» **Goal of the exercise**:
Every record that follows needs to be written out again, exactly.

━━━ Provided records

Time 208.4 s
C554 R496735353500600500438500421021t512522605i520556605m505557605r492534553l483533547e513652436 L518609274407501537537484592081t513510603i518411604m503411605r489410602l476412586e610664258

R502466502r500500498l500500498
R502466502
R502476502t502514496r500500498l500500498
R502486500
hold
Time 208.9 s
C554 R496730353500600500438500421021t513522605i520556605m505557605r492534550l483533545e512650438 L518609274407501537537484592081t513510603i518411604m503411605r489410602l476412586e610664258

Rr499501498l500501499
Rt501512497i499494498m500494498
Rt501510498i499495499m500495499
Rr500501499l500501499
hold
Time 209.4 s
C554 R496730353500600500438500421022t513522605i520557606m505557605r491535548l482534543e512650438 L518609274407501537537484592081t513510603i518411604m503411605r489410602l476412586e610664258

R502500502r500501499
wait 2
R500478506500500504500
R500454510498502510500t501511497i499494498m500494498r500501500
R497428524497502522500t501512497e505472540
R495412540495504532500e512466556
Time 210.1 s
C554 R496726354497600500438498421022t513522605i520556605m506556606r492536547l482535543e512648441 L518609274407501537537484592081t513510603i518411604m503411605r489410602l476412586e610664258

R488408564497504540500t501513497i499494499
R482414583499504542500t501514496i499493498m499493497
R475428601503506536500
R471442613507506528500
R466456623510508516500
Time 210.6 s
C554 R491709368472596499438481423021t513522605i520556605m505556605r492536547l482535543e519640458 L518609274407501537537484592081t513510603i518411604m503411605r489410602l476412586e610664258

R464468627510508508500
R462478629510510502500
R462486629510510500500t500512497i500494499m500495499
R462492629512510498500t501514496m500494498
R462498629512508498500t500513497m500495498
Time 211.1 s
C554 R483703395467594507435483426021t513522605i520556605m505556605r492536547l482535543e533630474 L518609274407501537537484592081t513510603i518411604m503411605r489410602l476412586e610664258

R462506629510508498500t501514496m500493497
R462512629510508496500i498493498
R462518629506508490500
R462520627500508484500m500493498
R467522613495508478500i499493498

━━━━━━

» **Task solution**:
Time 208.4 s
C554 R496735353500600500438500421021t512522605i520556605m505557605r492534553l483533547e513652436 L518609274407501537537484592081t513510603i518411604m503411605r489410602l476412586e610664258

R502466502r500500498l500500498
R502466502
R502476502t502514496r500500498l500500498
R502486500
hold
Time 208.9 s
C554 R496730353500600500438500421021t513522605i520556605m505557605r492534550l483533545e512650438 L518609274407501537537484592081t513510603i518411604m503411605r489410602l476412586e610664258

Rr499501498l500501499
Rt501512497i499494498m500494498
Rt501510498i499495499m500495499
Rr500501499l500501499
hold
Time 209.4 s
C554 R496730353500600500438500421022t513522605i520557606m505557605r491535548l482534543e512650438 L518609274407501537537484592081t513510603i518411604m503411605r489410602l476412586e610664258

R502500502r500501499
wait 2
R500478506500500504500
R500454510498502510500t501511497i499494498m500494498r500501500
R497428524497502522500t501512497e505472540
R495412540495504532500e512466556
Time 210.1 s
C554 R496726354497600500438498421022t513522605i520556605m506556606r492536547l482535543e512648441 L518609274407501537537484592081t513510603i518411604m503411605r489410602l476412586e610664258

R488408564497504540500t501513497i499494499
R482414583499504542500t501514496i499493498m499493497
R475428601503506536500
R471442613507506528500
R466456623510508516500
Time 210.6 s
C554 R491709368472596499438481423021t513522605i520556605m505556605r492536547l482535543e519640458 L518609274407501537537484592081t513510603i518411604m503411605r489410602l476412586e610664258

R464468627510508508500
R462478629510510502500
R462486629510510500500t500512497i500494499m500495499
R462492629512510498500t501514496m500494498
R462498629512508498500t500513497m500495498
Time 211.1 s
C554 R483703395467594507435483426021t513522605i520556605m505556605r492536547l482535543e533630474 L518609274407501537537484592081t513510603i518411604m503411605r489410602l476412586e610664258

R462506629510508498500t501514496m500493497
R462512629510508496500i498493498
R462518629506508490500
R462520627500508484500m500493498
R467522613495508478500i499493498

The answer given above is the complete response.